Hafjell hosted the alpine skiing events (giant slalom and slalom) at the 1994 Winter Olympics; the speed events were held at Kvitfjell, a regular stop on the World Cup tour for men's speed events in March. Hafjell occasionally hosts World Cup slalom and giant slalom races, last in 2006 (women) and 1996 (men's and women's finals).

==Hafjell Bike Park==

Hafjell Bike Park is renowned as the best bike park for downhill riding in Norway and some of the trails having vertical drops of 830 m. These vary in difficulty with jumps and drops for the ”nut balls”, along with easier lines for beginners.

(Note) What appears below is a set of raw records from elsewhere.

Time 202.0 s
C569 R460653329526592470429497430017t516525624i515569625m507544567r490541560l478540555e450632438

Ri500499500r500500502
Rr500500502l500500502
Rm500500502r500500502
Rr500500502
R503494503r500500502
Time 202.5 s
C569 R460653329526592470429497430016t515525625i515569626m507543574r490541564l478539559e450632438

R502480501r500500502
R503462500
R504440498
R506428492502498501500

Since its early inception in 2001, Hafjell Bike Park has become known as a world class bike park. It started with the “Wednesday Club” - a group of local riders doing shuttle runs in the area who soon became tired of blasting down the Hafjell fire-roads and craved more demanding trails. In February 2002, a meeting between Snorre Pedersen and the manager of Hafjell Alpine Centre, Geir Olsen took place, resulting in support from Hafjell Alpine Centre, ending the illegal trail building.

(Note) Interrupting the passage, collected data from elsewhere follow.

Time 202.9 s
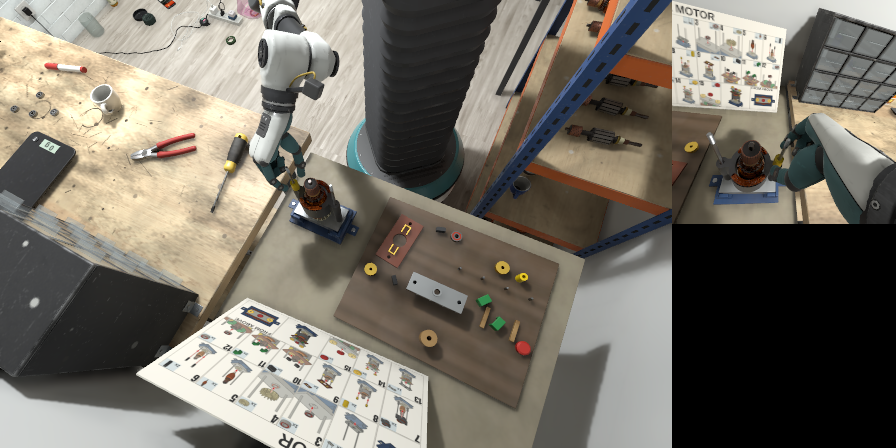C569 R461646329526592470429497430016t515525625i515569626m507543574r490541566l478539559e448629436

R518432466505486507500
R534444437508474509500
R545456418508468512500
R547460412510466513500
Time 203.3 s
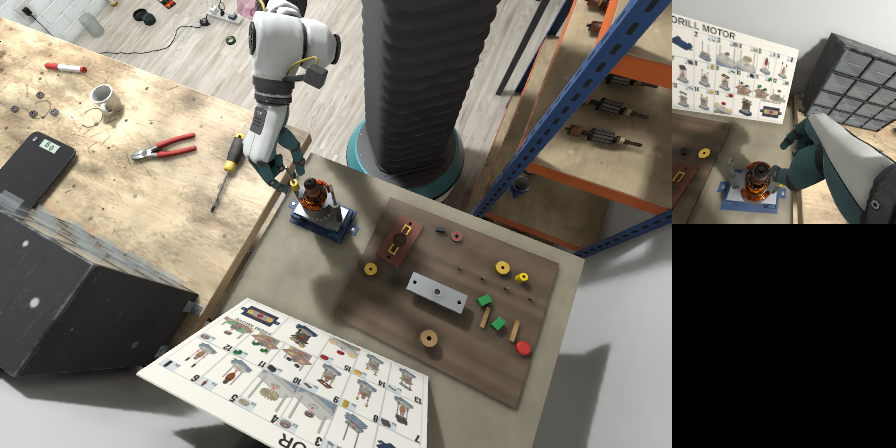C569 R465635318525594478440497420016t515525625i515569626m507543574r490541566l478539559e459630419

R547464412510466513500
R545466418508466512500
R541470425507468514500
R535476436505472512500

Snorre Pedersen is the architect of the park, and is described as a magician with bike trails. In 2003 he became a pioneer, digging and constructing the NC-trail, together with the help of volunteers who put hundreds of hours of manual labour in. Hafjell hosted the National Downhill race in 2004 on this first trail. This was the start of the designing and transforming of the hills of Hafjell, turning it into a true paradise for the downhill enthusiasts.

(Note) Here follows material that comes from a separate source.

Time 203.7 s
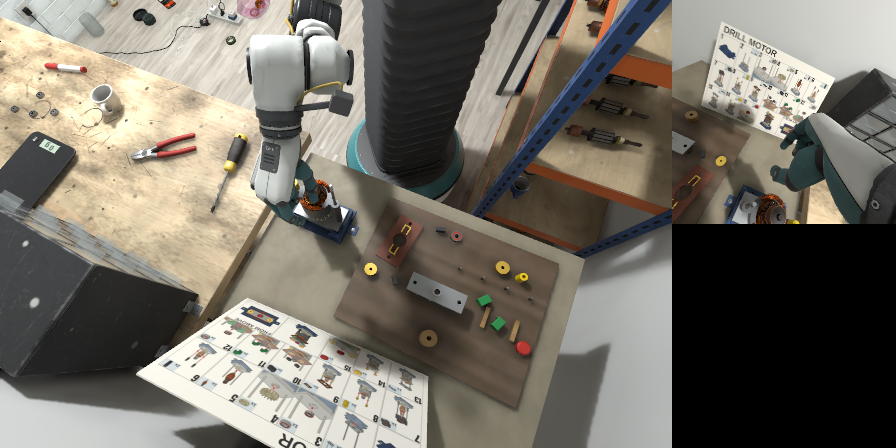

Altogether 14 trails are now carved into the wooded alpine landscape. Hafjell now has amenities for all types of riding, from downhill and trail riding to cross-country. There is access to a gondola and other lifts for better access to the ski resort.

==The name==
The park was known as "Avfjellet" until 1930. The first element is av 'off', the last element is fjell 'mountain'. The meaning is 'the mountain broken off a larger mountain' (the top of Hafjell lies beneath the larger and taller mountain Nevelfjell, and is considered to be a part of this). The first element was pronounced just as [a:], and the h was later added (see h-adding) to emphasize it.

==Events==
The venue hosted the Alpine skiing events during the 2016 Winter Youth Olympics.